The subject matter contained in Ex. 1.0, 2.0, 15.0   in the Course Manual.  Also look at
the chart in Ex. 16.0, page 118 with regard to elongatiions.

Lab exercises: 1, 2, 15..

This review does not necessarily list every term or concept that will be on the test, but the
subject matter is limited to the chapters and lab exercises listed above.

Know definitions for all terms introduced.

Also study the homework questions in the Announcements document on line.

Important topics

    1. Recognized Hierarchical Structure of Universe

    2.  Distance Units

    3.  Four Fundamental Forces and what they do.

    4.  Solar System, types of solar satellites, law of gravity, inverse-square law , location of
         barycenter, depending on mass ratio.

    5.  Motions of Earth: Rotation, revolution, precession, and the Earth-Moon barycentric motion.

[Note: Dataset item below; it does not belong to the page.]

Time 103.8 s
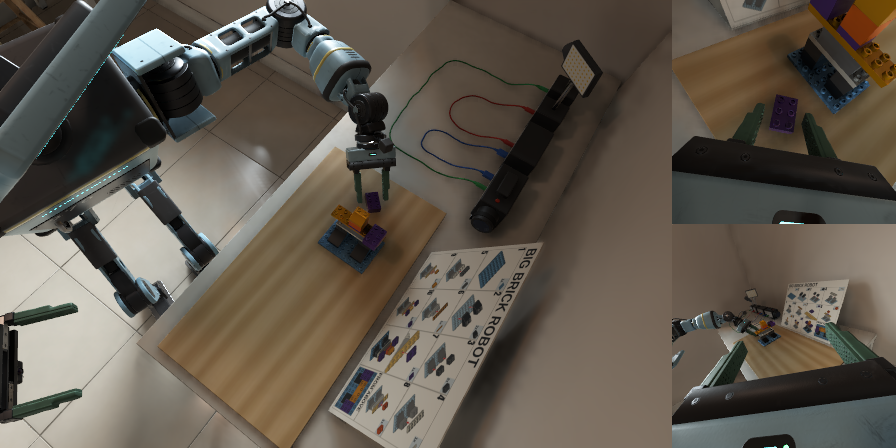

    6.  Differences among stars, planetary bodies, comets,TNOs, and the other bodies in the Solar
          System.

    7.  Planetary orbits, elongations.  Planetary configurations and aspects terms. Computing times
         of planetary events.

        Time of a planetary Event (Tp) = Time the Sun does the same thing (TS) - Time for
        the Earth to rotate through the elongation of the planet, (TE).

    8.  The ecliptic, zodiac

   10.  Inventory of the Solar System and nomenclature

    11.  History of discoveries:  Who did what and when.
 

Know:

Definitions for:   planet, star, force, gravity, barycenter, mass, weight, satellite, astronomical unit,
light year, thermonuclear fusion, right ascension, declination, elongation, ecliptic, zodiac, hour circle,
celestial equator, diurnal motion and what it causes.

Distances and sizes given for various quantities and objects.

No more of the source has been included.